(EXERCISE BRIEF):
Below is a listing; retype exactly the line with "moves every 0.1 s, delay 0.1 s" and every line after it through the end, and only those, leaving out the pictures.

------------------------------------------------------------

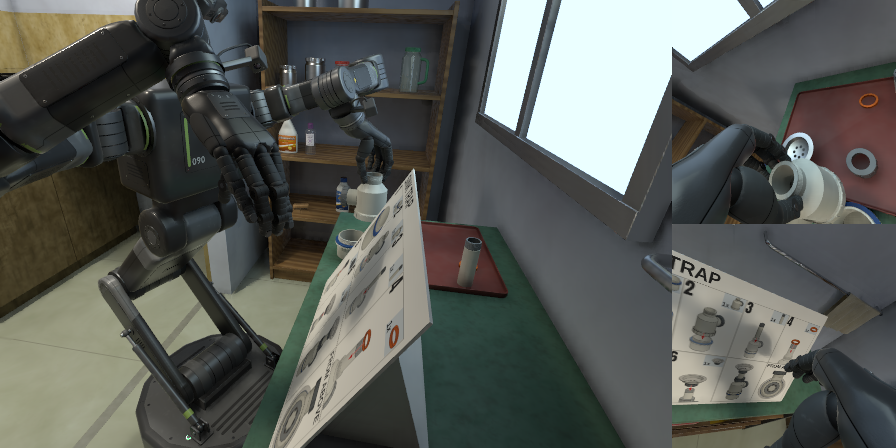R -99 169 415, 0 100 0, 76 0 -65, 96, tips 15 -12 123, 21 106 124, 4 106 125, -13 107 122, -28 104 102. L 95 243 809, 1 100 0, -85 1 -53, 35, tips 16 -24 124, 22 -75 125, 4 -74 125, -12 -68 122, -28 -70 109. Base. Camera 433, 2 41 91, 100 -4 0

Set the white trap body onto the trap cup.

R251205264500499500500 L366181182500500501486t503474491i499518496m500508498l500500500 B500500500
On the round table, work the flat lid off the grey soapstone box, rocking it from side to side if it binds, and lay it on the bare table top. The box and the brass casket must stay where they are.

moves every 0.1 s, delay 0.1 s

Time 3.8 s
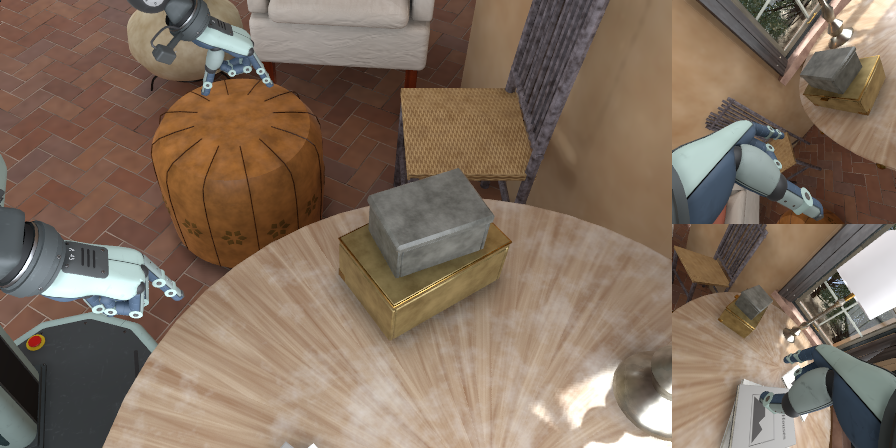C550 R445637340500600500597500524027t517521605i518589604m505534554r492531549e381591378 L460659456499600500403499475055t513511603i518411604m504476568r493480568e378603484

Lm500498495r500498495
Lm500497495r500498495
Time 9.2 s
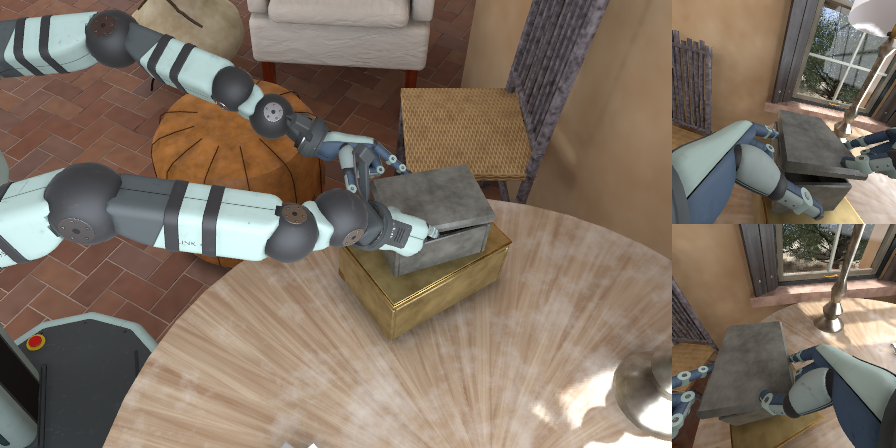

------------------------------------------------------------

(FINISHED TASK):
moves every 0.1 s, delay 0.1 s

Time 3.8 s
C550 R445637340500600500597500524027t517521605i518589604m505534554r492531549e381591378 L460659456499600500403499475055t513511603i518411604m504476568r493480568e378603484

Lm500498495r500498495
Lm500497495r500498495
Time 9.2 s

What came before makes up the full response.